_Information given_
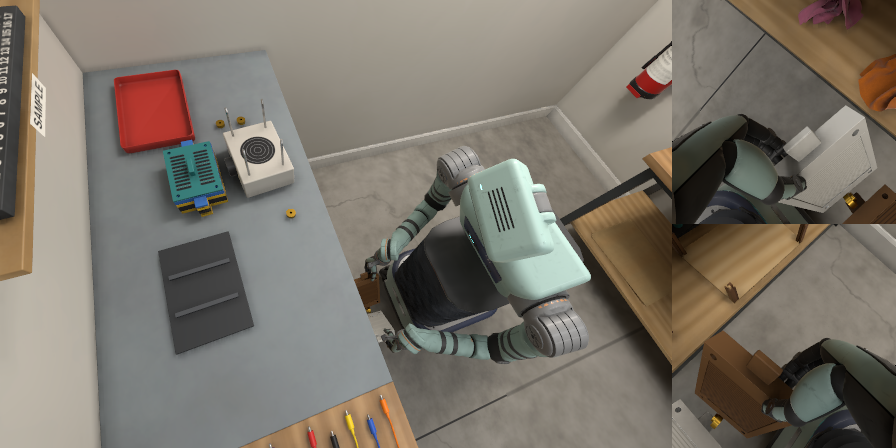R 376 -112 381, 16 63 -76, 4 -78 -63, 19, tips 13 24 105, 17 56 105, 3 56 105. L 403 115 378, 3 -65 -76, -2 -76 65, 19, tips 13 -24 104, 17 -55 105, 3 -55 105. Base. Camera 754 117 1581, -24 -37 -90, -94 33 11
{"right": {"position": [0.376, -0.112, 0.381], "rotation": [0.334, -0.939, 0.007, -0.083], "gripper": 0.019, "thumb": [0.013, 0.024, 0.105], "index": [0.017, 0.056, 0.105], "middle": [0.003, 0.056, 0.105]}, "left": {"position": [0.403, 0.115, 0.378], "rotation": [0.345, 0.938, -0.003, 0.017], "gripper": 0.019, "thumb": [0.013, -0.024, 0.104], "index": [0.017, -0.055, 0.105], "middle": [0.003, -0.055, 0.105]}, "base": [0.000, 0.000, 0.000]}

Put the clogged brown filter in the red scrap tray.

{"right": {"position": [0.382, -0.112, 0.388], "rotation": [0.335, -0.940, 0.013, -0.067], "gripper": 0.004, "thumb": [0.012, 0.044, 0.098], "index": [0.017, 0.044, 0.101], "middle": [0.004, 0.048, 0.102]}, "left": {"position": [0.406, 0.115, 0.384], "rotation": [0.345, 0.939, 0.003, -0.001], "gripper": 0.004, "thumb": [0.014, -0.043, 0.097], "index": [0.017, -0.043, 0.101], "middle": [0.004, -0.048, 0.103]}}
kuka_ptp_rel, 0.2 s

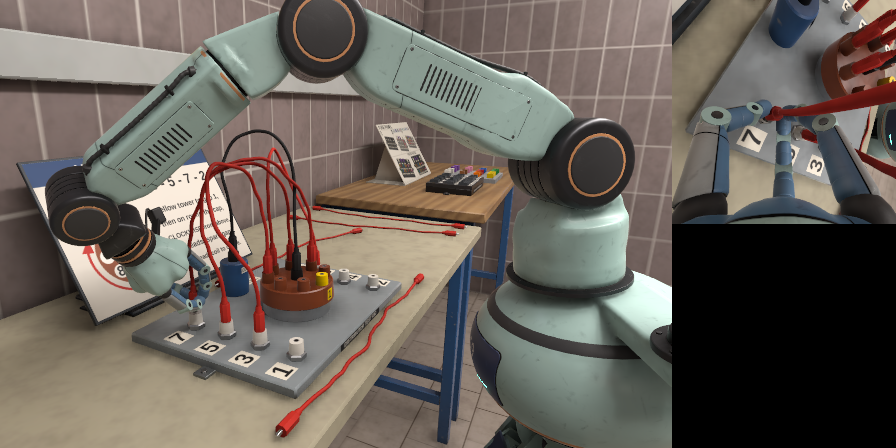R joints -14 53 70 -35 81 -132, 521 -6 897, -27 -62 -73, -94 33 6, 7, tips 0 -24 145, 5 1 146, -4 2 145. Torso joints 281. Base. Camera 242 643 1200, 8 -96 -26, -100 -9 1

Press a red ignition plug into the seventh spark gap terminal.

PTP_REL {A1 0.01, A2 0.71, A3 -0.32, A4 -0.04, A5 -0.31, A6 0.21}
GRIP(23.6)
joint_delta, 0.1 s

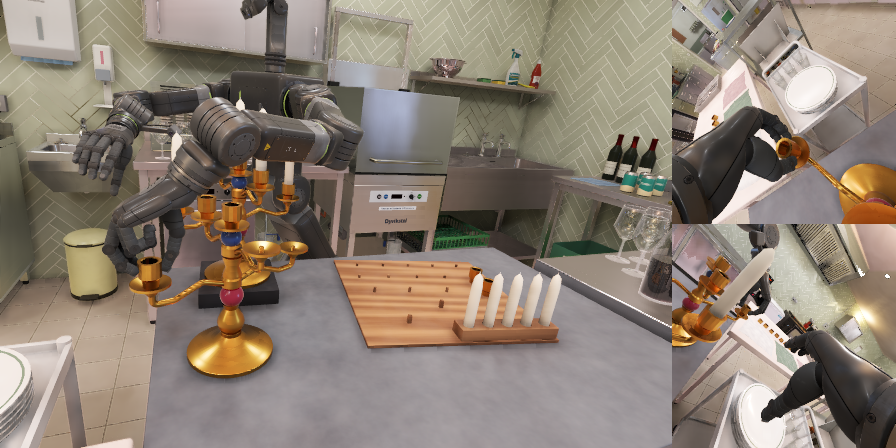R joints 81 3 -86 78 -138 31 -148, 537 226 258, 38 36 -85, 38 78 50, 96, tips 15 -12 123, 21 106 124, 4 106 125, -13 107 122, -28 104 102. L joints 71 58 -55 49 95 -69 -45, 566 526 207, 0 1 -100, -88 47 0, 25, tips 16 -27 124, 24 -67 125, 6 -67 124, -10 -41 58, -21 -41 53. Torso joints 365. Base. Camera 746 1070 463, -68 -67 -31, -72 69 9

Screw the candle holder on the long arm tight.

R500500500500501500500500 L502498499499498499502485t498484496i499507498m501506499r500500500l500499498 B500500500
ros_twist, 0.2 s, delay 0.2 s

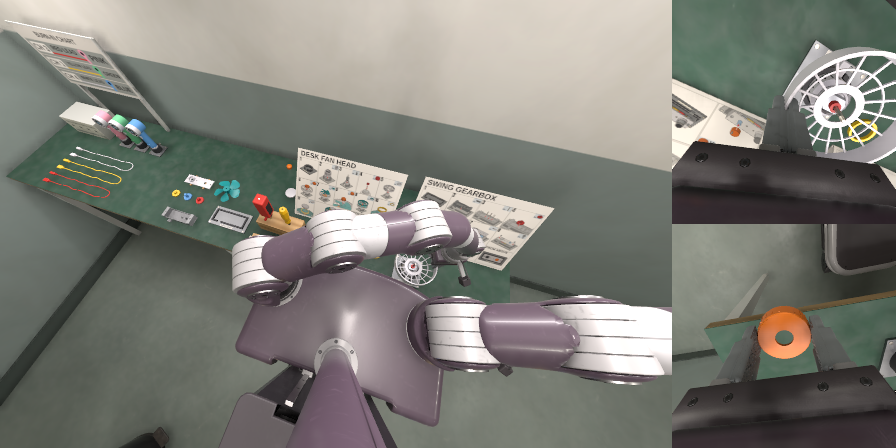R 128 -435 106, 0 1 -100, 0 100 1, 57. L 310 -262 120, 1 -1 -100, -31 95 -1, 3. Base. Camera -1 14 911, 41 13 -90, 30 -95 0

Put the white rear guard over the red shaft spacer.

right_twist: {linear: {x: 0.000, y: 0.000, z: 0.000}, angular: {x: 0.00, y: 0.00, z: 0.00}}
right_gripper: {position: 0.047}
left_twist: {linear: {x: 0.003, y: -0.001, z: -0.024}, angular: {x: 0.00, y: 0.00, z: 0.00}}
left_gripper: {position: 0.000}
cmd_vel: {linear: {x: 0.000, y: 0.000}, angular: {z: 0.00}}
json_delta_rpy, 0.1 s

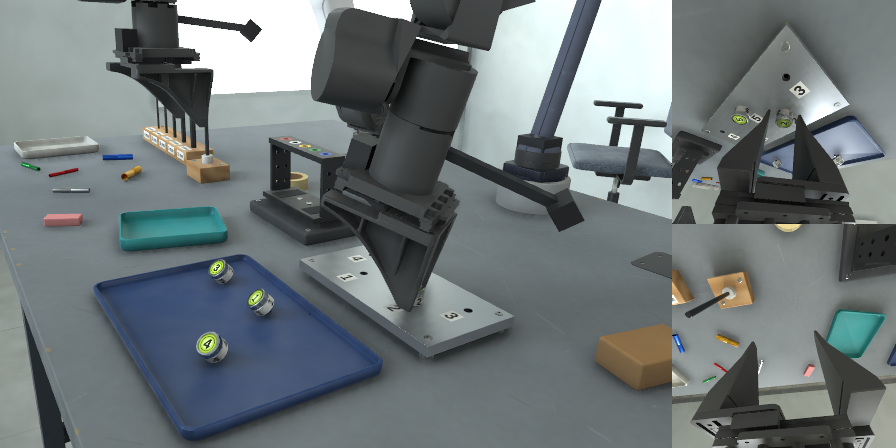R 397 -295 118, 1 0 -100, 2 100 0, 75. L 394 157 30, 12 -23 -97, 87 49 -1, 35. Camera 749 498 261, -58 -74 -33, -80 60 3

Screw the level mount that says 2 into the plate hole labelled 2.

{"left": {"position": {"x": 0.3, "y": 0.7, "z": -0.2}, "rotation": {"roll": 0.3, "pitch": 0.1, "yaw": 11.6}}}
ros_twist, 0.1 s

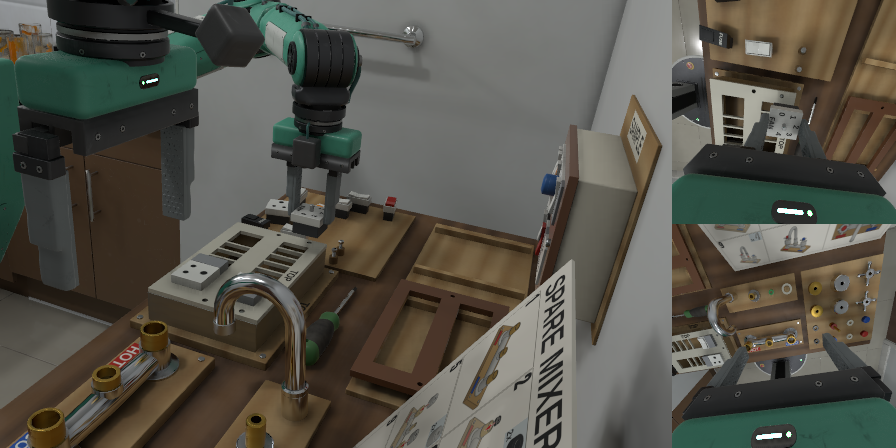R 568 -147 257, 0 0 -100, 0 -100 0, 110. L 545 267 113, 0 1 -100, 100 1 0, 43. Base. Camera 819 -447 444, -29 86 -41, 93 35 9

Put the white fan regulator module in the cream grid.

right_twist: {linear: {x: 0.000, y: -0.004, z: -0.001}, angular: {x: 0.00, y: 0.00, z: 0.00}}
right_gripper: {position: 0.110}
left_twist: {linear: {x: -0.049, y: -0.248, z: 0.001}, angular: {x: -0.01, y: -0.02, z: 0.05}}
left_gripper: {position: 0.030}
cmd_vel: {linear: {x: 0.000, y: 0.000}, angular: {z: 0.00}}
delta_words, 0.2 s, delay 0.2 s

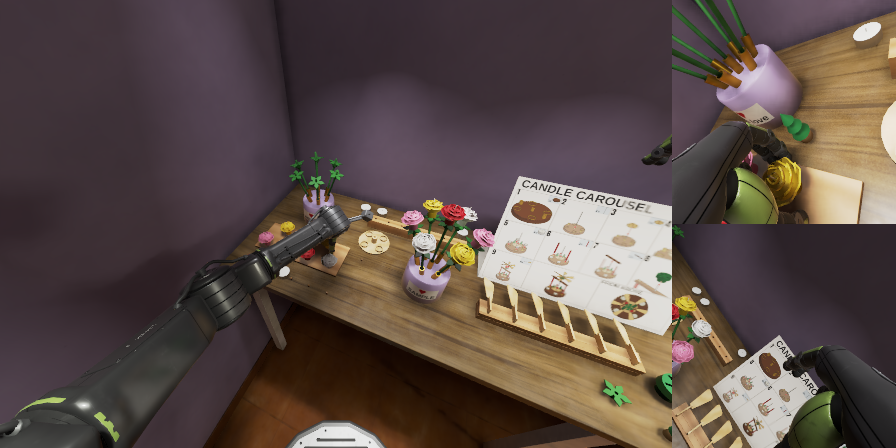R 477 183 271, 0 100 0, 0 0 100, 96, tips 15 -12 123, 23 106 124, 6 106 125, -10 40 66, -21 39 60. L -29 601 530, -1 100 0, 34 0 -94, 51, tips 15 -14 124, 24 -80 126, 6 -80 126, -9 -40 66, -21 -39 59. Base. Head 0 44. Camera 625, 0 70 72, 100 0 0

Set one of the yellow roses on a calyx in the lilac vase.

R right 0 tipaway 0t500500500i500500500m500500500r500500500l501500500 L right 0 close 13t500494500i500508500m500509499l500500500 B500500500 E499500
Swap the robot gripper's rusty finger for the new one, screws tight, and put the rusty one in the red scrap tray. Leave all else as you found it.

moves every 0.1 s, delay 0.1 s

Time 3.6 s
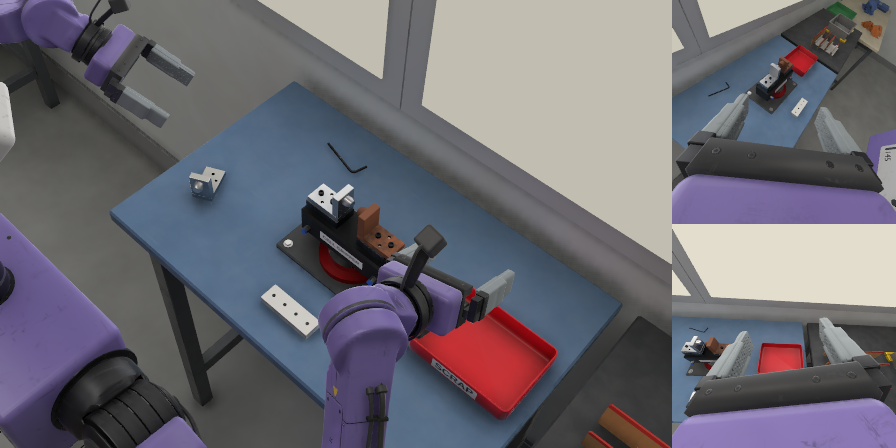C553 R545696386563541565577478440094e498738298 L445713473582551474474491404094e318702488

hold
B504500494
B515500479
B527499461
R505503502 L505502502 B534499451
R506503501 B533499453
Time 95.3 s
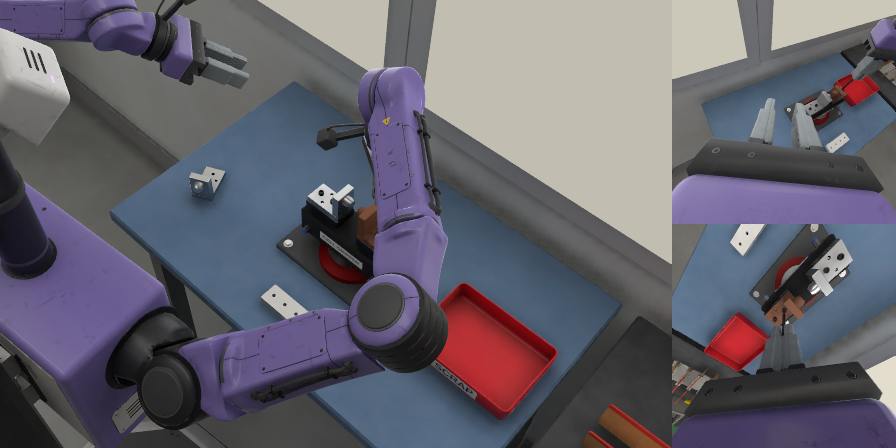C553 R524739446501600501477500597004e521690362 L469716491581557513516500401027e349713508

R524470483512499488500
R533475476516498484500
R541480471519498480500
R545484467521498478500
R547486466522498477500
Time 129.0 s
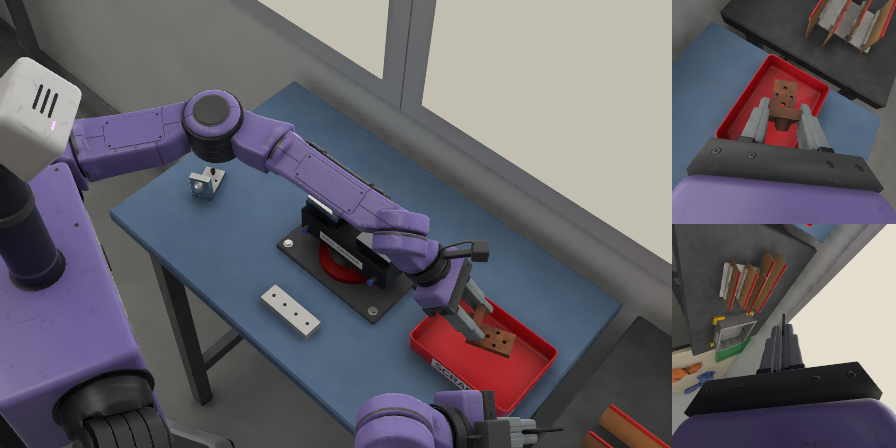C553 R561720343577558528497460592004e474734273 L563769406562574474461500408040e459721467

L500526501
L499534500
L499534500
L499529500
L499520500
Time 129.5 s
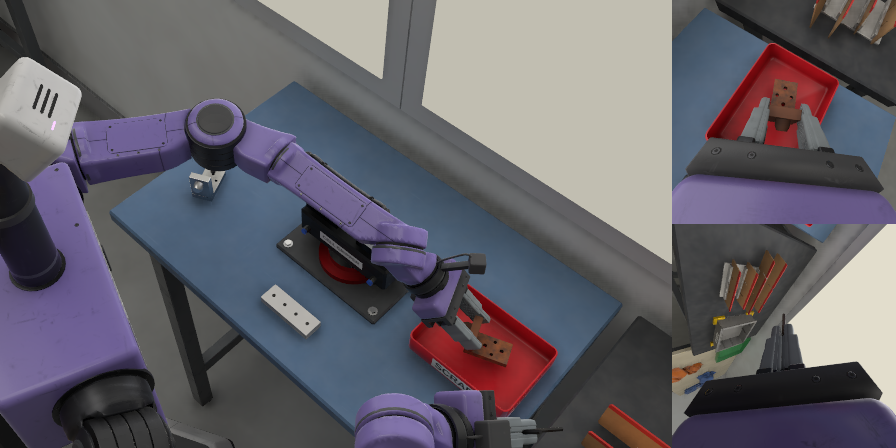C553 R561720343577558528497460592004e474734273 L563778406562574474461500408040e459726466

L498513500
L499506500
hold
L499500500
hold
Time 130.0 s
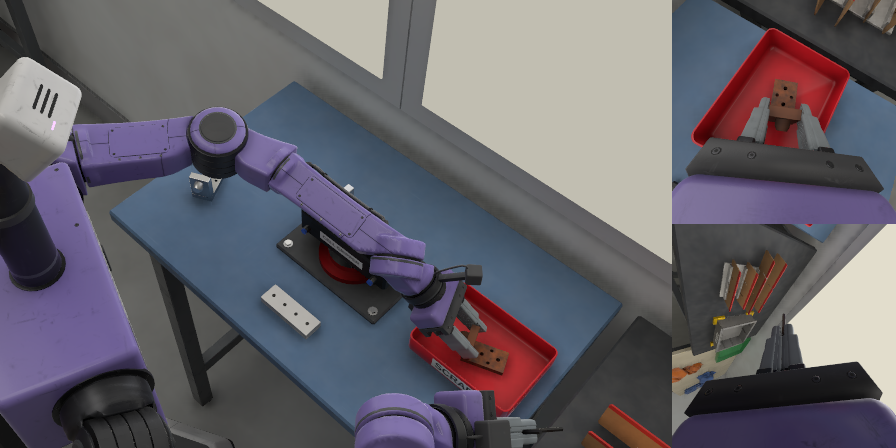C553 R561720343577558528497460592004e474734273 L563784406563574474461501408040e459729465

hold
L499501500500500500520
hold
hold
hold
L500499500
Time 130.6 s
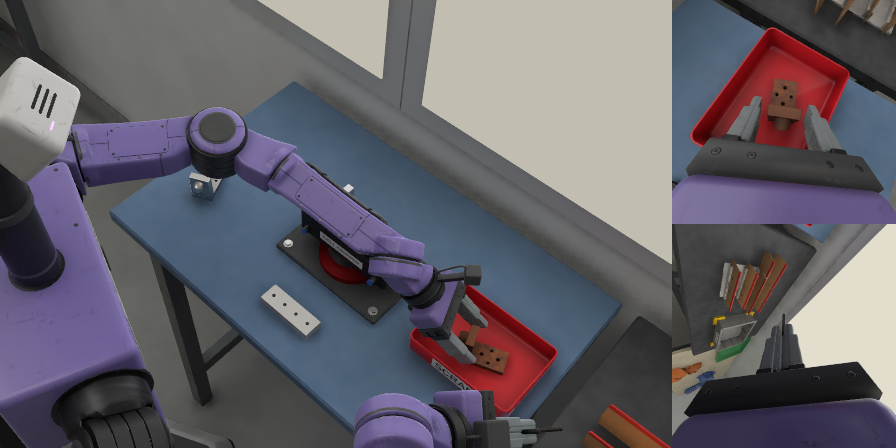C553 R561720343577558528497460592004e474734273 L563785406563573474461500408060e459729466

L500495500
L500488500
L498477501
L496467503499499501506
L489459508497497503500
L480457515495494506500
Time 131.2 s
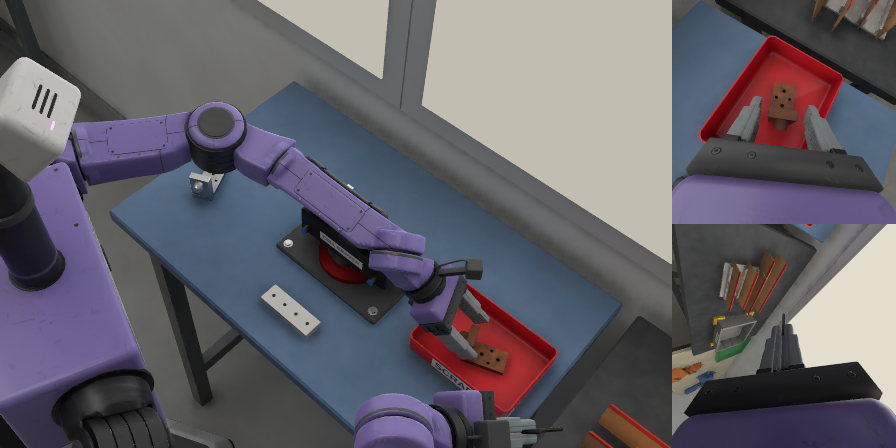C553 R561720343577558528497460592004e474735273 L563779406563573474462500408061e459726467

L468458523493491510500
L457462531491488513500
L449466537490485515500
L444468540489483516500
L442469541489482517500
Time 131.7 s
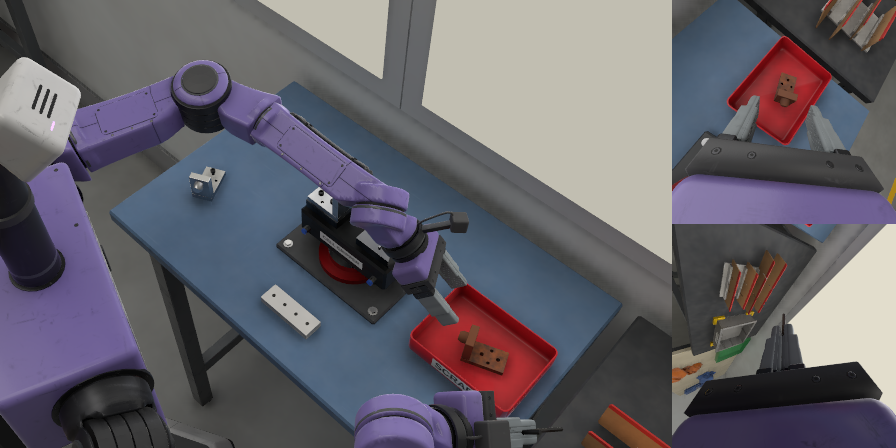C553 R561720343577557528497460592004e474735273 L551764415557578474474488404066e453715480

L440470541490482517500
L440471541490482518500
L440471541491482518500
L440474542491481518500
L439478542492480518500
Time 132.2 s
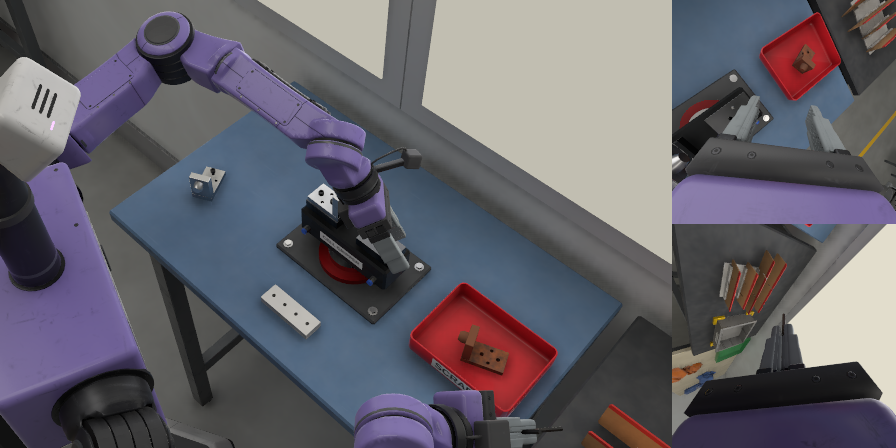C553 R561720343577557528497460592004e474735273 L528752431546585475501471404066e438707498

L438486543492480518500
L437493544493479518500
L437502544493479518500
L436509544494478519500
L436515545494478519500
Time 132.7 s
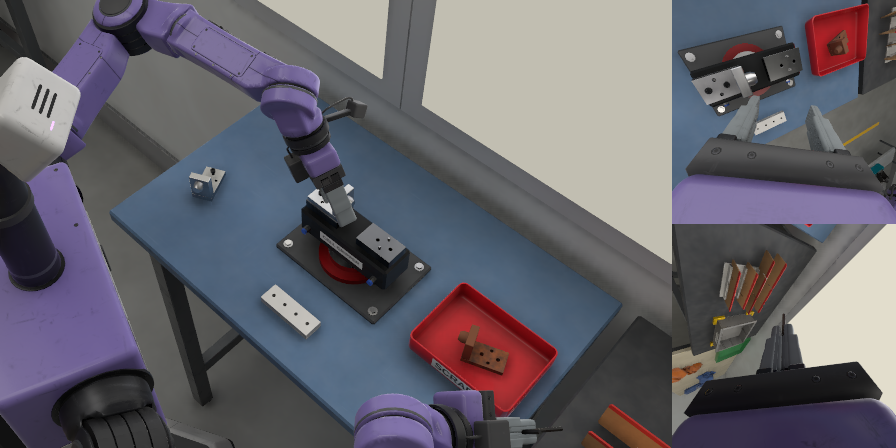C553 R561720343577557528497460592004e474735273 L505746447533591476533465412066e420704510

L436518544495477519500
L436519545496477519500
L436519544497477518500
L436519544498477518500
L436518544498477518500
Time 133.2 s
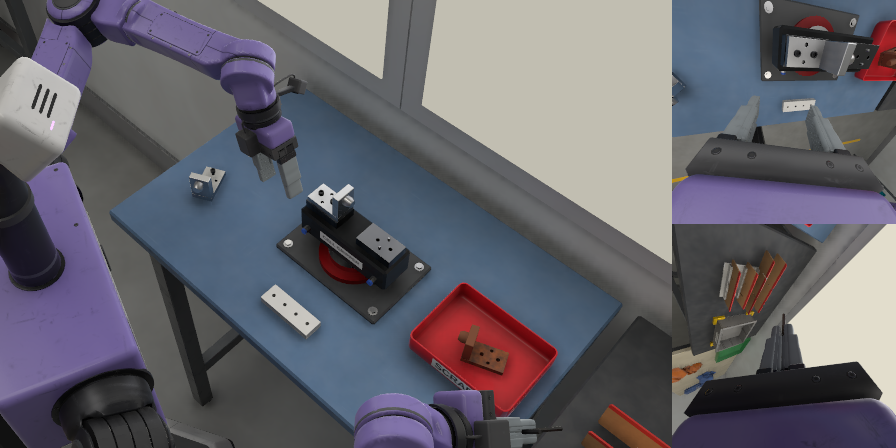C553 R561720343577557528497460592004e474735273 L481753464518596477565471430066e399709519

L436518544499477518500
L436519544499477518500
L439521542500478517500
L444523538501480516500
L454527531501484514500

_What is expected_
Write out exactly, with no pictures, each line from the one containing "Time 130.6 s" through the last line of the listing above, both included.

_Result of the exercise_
Time 130.6 s
C553 R561720343577558528497460592004e474734273 L563785406563573474461500408060e459729466

L500495500
L500488500
L498477501
L496467503499499501506
L489459508497497503500
L480457515495494506500
Time 131.2 s
C553 R561720343577558528497460592004e474735273 L563779406563573474462500408061e459726467

L468458523493491510500
L457462531491488513500
L449466537490485515500
L444468540489483516500
L442469541489482517500
Time 131.7 s
C553 R561720343577557528497460592004e474735273 L551764415557578474474488404066e453715480

L440470541490482517500
L440471541490482518500
L440471541491482518500
L440474542491481518500
L439478542492480518500
Time 132.2 s
C553 R561720343577557528497460592004e474735273 L528752431546585475501471404066e438707498

L438486543492480518500
L437493544493479518500
L437502544493479518500
L436509544494478519500
L436515545494478519500
Time 132.7 s
C553 R561720343577557528497460592004e474735273 L505746447533591476533465412066e420704510

L436518544495477519500
L436519545496477519500
L436519544497477518500
L436519544498477518500
L436518544498477518500
Time 133.2 s
C553 R561720343577557528497460592004e474735273 L481753464518596477565471430066e399709519

L436518544499477518500
L436519544499477518500
L439521542500478517500
L444523538501480516500
L454527531501484514500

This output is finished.